SUMMARY: UndefinedBehaviorSanitizer: undefined-behavior /home/rick/projects/contributing/flatcc/external/hash/cmetrohash.h:67:22 in 
[50/122] Running utility command for gen_monster_test_json
/home/rick/projects/contributing/flatcc/external/hash/cmetrohash.h:57:22: runtime error: load of misaligned address 0x559822b944ee for type 'uint64_t' (aka 'unsigned long'), which requires 8 byte alignment
0x559822b944ee: note: pointer points here
 6e 75 6d 20 46 72  6f 6d 49 6e 63 6c 75 64  65 3a 6c 6f 6e 67 20 7b  20 49 6e 63 6c 75 64 65  56 61
             ^ 
SUMMARY: UndefinedBehaviorSanitizer: undefined-behavior /home/rick/projects/contributing/flatcc/external/hash/cmetrohash.h:57:22 in 
/home/rick/projects/contributing/flatcc/external/hash/cmetrohash.h:67:22: runtime error: load of misaligned address 0x559822b944c1 for type 'uint16_t' (aka 'unsigned short'), which requires 2 byte alignment
0x559822b944c1: note: pointer points here
 72 69 62  75 74 65 22 3b 0a 0a 6e  61 6d 65 73 70 61 63 65  20 4d 79 47 61 6d 65 2e  4f 74 68 65 72
              ^ 

If you clone https://github.com/r-barnes/flatcc and run

mkdir build
cd build
CXX=clang++ CC=clang cmake -DCMAKE_BUILD_TYPE=Debug ..
make

That should reproduce them (at least with clang-14).
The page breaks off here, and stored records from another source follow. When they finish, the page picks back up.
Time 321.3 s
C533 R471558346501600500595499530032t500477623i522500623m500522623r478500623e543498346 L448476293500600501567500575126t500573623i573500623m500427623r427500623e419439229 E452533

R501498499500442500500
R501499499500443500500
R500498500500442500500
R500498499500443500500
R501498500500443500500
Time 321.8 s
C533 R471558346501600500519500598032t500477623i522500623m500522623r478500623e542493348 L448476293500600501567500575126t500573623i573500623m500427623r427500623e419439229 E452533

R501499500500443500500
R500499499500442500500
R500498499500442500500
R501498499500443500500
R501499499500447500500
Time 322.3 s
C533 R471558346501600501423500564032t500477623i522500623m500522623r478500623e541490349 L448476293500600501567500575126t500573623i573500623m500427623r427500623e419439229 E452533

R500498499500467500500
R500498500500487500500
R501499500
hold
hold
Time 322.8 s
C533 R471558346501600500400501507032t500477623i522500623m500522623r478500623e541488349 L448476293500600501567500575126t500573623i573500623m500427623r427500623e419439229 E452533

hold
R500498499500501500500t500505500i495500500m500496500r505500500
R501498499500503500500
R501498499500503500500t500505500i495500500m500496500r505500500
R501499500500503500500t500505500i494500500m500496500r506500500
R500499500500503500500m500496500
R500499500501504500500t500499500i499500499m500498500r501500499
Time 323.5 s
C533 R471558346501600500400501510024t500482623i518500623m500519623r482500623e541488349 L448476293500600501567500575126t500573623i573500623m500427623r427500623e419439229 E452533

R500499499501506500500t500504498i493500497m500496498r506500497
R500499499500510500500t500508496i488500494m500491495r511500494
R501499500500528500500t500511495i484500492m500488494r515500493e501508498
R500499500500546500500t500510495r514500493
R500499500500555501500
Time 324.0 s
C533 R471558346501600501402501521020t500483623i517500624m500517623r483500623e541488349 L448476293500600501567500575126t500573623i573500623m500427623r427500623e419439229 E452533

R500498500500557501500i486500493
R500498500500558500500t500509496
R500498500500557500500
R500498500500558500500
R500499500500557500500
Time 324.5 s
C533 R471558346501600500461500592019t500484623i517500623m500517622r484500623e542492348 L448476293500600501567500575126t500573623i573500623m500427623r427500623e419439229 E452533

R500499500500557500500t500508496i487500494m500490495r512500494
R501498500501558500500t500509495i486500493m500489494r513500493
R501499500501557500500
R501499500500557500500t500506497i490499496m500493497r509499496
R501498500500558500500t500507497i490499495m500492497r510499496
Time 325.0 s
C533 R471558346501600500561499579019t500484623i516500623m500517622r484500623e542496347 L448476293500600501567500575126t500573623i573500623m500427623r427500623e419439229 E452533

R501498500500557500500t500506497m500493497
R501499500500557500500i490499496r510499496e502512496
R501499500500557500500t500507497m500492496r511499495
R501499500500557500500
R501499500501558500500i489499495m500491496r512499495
mikkelfj commented 1 year ago

@r-barnes Thanks, as you can see in above reference there is a new issue with link time optimizations (LTO) affecting either in cmetrohash or in interfacing code. I added a tmp. hash branch where xxhash can be used for experimentation, but it is not integrated. You are welcome to also give it a go if you like.

mikkelfj commented 8 months ago

I just made a commit to master branch that changes the line mentioned earlier: #define T_ptr(base, pos) ((void *)((uint8_t *)(base) + (uoffset_t)(pos))) such that it casts to size_t before summing, then to void *.

As to metrohash, I keep hearing about it but I don't get any warnings even though the sanitizer flag is now added to debug as per input from @r-barnes in separate PR.

I tried the branch https://github.com/r-barnes/flatcc and build it as described above. There are some new warnings as errors that needs to be fixed, and have been on the flatcc master branch (unused assignment, main() vs main(void)), but I get nothing on cmetrohash.

This is with clang 15 on MacOS arm64, but the change I made with the sanitize flag on the master branch has also been running many other clang versions.

metrohash can be replaced with xxhash if it makes a difference, but currently I cannot reproduce.

mikkelfj commented 8 months ago

A while back I made the branch hash that introduces xxhash but got no feedback in #238 . I have now updated that branch by merging master into it.

mikkelfj commented 8 months ago

I'm closing this as I cannot reproduce and got no feedback. It may be that the hash gets updated as some point.